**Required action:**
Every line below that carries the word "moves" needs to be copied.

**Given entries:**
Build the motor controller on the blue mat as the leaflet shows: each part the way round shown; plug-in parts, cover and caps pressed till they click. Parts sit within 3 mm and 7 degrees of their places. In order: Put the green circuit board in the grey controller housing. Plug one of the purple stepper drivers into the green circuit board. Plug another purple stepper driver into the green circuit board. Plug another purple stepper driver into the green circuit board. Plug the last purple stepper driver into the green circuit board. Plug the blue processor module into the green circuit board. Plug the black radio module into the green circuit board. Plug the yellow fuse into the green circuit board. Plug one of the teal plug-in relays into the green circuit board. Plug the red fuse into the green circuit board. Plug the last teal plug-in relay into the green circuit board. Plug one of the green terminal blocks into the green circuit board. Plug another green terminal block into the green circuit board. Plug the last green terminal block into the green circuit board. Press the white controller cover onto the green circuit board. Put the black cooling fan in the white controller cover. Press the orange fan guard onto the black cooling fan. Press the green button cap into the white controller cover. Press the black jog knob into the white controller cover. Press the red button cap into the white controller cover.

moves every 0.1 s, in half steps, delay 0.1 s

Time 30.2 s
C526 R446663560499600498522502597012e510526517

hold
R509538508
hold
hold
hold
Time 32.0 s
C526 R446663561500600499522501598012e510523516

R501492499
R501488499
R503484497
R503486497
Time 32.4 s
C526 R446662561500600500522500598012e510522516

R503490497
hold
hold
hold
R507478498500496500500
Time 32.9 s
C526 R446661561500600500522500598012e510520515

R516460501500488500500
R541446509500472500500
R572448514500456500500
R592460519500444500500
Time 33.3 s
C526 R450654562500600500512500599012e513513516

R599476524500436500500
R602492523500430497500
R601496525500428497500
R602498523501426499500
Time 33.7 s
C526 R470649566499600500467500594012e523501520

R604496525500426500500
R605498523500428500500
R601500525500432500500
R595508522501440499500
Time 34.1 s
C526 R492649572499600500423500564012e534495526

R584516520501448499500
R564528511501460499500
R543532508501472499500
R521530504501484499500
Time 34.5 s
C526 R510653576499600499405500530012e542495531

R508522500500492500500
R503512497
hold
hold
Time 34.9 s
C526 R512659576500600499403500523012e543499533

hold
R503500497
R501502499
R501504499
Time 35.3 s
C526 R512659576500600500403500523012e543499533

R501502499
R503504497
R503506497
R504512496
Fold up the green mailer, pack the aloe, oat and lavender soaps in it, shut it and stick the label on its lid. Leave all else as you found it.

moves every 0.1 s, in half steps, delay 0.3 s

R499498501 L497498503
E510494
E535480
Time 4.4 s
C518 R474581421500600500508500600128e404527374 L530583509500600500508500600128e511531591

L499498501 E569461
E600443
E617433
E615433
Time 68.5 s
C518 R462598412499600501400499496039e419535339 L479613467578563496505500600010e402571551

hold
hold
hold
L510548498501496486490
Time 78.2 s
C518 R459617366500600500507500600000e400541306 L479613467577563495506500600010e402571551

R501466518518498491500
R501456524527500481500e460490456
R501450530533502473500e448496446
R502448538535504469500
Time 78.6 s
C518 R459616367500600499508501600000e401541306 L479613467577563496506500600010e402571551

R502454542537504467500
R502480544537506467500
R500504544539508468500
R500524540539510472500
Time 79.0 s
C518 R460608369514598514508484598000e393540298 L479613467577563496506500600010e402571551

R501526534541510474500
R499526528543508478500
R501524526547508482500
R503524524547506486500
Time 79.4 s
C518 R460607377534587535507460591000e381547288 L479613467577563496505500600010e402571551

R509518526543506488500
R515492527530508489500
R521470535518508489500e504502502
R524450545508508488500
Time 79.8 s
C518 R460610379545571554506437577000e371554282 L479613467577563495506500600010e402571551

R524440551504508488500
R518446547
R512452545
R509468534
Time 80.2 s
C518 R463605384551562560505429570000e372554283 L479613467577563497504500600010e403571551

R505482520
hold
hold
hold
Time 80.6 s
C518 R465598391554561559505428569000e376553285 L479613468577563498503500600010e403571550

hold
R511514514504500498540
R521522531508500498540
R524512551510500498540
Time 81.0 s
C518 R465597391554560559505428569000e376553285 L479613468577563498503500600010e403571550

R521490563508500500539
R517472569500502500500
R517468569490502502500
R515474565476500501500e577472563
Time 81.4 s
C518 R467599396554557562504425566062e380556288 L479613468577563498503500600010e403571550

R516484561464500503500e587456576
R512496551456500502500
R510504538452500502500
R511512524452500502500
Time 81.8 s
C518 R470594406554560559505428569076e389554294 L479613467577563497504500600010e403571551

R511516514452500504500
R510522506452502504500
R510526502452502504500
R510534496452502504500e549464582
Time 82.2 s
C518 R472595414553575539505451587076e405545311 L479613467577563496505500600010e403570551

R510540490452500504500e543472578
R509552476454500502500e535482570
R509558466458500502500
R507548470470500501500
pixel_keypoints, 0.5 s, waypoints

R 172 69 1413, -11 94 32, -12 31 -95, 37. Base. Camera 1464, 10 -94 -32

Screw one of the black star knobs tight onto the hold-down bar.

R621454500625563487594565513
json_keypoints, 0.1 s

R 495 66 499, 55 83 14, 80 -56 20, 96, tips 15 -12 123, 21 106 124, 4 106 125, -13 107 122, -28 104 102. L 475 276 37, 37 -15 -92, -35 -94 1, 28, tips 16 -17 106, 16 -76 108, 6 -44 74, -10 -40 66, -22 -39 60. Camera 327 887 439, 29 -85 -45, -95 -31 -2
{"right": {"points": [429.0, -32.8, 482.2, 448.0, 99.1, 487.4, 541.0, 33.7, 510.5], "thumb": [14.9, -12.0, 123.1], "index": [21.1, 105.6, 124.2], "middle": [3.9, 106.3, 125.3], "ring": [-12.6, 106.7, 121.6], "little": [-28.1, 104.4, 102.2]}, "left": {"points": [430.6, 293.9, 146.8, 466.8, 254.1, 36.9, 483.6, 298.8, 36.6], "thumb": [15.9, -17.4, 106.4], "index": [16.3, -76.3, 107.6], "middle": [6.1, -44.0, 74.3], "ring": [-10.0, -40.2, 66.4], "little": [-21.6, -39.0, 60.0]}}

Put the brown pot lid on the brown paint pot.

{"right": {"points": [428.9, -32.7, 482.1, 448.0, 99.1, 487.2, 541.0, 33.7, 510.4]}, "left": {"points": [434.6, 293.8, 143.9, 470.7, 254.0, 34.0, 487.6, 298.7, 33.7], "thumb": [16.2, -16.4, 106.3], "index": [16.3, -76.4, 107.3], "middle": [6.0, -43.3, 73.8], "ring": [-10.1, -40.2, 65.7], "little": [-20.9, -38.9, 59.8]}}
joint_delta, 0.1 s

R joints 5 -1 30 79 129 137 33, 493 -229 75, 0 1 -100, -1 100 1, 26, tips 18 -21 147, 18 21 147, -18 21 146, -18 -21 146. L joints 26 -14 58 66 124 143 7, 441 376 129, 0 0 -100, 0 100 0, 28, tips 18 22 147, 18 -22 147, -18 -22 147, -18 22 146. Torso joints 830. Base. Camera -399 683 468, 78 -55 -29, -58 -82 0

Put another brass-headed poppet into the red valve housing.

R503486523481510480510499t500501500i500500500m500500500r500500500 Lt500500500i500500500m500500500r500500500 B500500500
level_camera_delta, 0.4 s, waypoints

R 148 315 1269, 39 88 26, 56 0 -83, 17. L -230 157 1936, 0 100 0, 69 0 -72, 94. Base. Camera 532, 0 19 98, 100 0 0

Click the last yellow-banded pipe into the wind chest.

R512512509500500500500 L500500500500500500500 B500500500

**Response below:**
moves every 0.1 s, in half steps, delay 0.1 s
moves every 0.1 s, in half steps, delay 0.3 s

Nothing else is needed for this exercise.